My most memorable moments have been the laughs we have had
Charles Reece
I lost my father to MND in 1973 when I was 18 and successfully managed to avoid any contact with MND for a further 18 years - such were the painful memories.
However my wife Julie (an occupational therapist) suggested I meet one of her clients with MND. I was hesitant at first but when I saw Gordon’s plight, I was moved to action and cobbled up a pipe holder so he could still smoke his beloved pipe. Soon after Gordon, his wife Jean, Julie and myself went to an MND conference in Birmingham and a chance meeting in the lift with John Matthews of the MND Association led to a discussion about forming a branch in Milton Keynes. Within a few months the Milton Keynes branch was formed (1990). Gordon, Jean and John sadly have all died, Julie and I have amicably divorced and despite the branch nearly imploding on a number of occasions, it is currently thriving with Julie and I continuing to work well together.
I have been chair for more years than I care to remember and certainly more than is recommended. Occasionally I have done other roles when we have found someone willing to take on the role. I see the role as a team builder and communicator. Without the dedicated team we have, the branch could not function. The whole team consists of over 100 people and includes the branch committee, our members, the health professionals from the statutory services as well the support teams from the Association. This ensures that our work is well co-ordinated to provide people affected by MND in the North Bucks area with the best possible care and support.
I have always dreaded the thought of inheriting the disease and my worse fears were confirmed when my father’s cousin’s daughter Jenny died from MND in 2000. She was only 47. Since then my work with the Association has become a passion. But the reason why I am still with the Association after nearly 20 years is that we’ve always had fantastic encouragement and support from the Association.

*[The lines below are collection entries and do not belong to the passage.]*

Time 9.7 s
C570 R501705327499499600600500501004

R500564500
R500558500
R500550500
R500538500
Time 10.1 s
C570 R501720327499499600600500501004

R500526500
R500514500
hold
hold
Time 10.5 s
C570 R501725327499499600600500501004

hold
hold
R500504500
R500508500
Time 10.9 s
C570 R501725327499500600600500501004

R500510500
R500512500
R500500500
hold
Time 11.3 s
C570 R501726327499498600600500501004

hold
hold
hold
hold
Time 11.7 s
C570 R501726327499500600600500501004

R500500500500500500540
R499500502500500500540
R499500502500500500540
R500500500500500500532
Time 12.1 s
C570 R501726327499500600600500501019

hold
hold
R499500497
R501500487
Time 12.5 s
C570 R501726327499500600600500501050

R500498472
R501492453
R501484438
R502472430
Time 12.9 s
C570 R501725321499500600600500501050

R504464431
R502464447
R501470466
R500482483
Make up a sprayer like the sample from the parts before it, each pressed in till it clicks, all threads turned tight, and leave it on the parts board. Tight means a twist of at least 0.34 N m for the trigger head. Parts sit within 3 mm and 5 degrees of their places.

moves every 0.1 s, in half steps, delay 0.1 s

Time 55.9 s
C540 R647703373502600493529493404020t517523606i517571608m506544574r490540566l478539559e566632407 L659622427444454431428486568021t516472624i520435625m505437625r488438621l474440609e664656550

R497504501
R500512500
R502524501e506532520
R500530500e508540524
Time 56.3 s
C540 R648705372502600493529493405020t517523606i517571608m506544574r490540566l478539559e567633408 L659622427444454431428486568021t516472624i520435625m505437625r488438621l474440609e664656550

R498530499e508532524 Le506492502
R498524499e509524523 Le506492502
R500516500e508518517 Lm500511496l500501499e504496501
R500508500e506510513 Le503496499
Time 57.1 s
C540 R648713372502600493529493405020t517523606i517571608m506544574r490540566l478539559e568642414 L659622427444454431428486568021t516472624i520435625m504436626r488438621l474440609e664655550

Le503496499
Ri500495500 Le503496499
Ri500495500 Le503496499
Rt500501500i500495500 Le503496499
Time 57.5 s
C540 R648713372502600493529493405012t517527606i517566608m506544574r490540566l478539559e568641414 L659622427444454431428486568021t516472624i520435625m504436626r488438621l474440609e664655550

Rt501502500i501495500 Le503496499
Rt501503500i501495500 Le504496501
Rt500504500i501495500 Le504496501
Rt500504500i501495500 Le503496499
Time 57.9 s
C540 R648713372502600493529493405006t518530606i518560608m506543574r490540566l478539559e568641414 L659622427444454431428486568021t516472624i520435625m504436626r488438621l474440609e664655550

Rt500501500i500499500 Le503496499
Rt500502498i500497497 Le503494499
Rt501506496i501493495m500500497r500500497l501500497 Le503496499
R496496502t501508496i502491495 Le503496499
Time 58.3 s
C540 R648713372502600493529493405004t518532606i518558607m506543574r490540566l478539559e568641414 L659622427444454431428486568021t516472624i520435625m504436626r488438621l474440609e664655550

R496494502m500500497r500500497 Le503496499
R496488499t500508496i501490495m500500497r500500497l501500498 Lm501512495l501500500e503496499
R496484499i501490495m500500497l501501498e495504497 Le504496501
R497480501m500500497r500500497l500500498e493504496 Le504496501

My most memorable moments have been the laughs we have had. In particular I recall Gordon going into hospital for a few days respite. He couldn’t talk and Jean stayed with him most of the time. However I took Jean home for shower/change of clothes and when we returned two hours later we learnt that a nurse had tried for some time to remove Gordon’s teeth to clean them. Unbeknown to her, Gordon still had all of his own teeth which is why they wouldn’t budge. It sounds awful and probably was at the time but we have laughed about this for years.
I would certainly recommend that others get involved whether they have MND connections or not. The work is truly fulfilling. The way that so many people with MND cope with their illness is what inspires me to carry on. I know it does to others in our branch. Above all it gives me hope. If there is a cure, I’m sure we will find it.